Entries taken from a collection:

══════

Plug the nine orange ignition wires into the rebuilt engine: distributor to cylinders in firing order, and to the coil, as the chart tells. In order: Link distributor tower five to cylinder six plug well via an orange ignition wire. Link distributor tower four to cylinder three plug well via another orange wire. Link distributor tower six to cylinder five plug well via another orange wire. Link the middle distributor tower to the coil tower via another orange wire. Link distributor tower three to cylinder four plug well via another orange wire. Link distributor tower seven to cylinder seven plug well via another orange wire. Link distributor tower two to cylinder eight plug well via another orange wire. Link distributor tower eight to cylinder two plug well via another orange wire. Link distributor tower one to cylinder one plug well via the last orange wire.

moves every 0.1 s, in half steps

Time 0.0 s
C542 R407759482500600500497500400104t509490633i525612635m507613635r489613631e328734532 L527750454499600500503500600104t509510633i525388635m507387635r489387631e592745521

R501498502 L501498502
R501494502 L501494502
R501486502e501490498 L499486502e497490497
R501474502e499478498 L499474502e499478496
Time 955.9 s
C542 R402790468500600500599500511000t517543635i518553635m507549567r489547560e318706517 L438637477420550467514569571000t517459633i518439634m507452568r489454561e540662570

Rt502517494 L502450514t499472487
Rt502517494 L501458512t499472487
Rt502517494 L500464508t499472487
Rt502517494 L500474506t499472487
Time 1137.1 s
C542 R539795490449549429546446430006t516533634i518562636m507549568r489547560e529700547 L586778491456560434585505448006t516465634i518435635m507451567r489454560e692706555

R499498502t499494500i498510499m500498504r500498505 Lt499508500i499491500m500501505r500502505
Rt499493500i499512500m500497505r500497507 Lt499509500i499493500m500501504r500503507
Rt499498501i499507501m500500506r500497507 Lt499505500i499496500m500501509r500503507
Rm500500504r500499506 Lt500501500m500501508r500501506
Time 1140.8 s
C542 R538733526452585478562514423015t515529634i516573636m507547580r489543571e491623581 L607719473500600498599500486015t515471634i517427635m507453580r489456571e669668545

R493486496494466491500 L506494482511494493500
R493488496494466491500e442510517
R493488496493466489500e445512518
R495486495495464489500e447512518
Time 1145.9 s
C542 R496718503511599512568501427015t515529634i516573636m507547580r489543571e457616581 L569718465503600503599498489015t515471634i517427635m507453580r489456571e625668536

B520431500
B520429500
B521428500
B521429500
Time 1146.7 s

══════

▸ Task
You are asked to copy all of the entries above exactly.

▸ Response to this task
Plug the nine orange ignition wires into the rebuilt engine: distributor to cylinders in firing order, and to the coil, as the chart tells. In order: Link distributor tower five to cylinder six plug well via an orange ignition wire. Link distributor tower four to cylinder three plug well via another orange wire. Link distributor tower six to cylinder five plug well via another orange wire. Link the middle distributor tower to the coil tower via another orange wire. Link distributor tower three to cylinder four plug well via another orange wire. Link distributor tower seven to cylinder seven plug well via another orange wire. Link distributor tower two to cylinder eight plug well via another orange wire. Link distributor tower eight to cylinder two plug well via another orange wire. Link distributor tower one to cylinder one plug well via the last orange wire.

moves every 0.1 s, in half steps

Time 0.0 s
C542 R407759482500600500497500400104t509490633i525612635m507613635r489613631e328734532 L527750454499600500503500600104t509510633i525388635m507387635r489387631e592745521

R501498502 L501498502
R501494502 L501494502
R501486502e501490498 L499486502e497490497
R501474502e499478498 L499474502e499478496
Time 955.9 s
C542 R402790468500600500599500511000t517543635i518553635m507549567r489547560e318706517 L438637477420550467514569571000t517459633i518439634m507452568r489454561e540662570

Rt502517494 L502450514t499472487
Rt502517494 L501458512t499472487
Rt502517494 L500464508t499472487
Rt502517494 L500474506t499472487
Time 1137.1 s
C542 R539795490449549429546446430006t516533634i518562636m507549568r489547560e529700547 L586778491456560434585505448006t516465634i518435635m507451567r489454560e692706555

R499498502t499494500i498510499m500498504r500498505 Lt499508500i499491500m500501505r500502505
Rt499493500i499512500m500497505r500497507 Lt499509500i499493500m500501504r500503507
Rt499498501i499507501m500500506r500497507 Lt499505500i499496500m500501509r500503507
Rm500500504r500499506 Lt500501500m500501508r500501506
Time 1140.8 s
C542 R538733526452585478562514423015t515529634i516573636m507547580r489543571e491623581 L607719473500600498599500486015t515471634i517427635m507453580r489456571e669668545

R493486496494466491500 L506494482511494493500
R493488496494466491500e442510517
R493488496493466489500e445512518
R495486495495464489500e447512518
Time 1145.9 s
C542 R496718503511599512568501427015t515529634i516573636m507547580r489543571e457616581 L569718465503600503599498489015t515471634i517427635m507453580r489456571e625668536

B520431500
B520429500
B521428500
B521429500
Time 1146.7 s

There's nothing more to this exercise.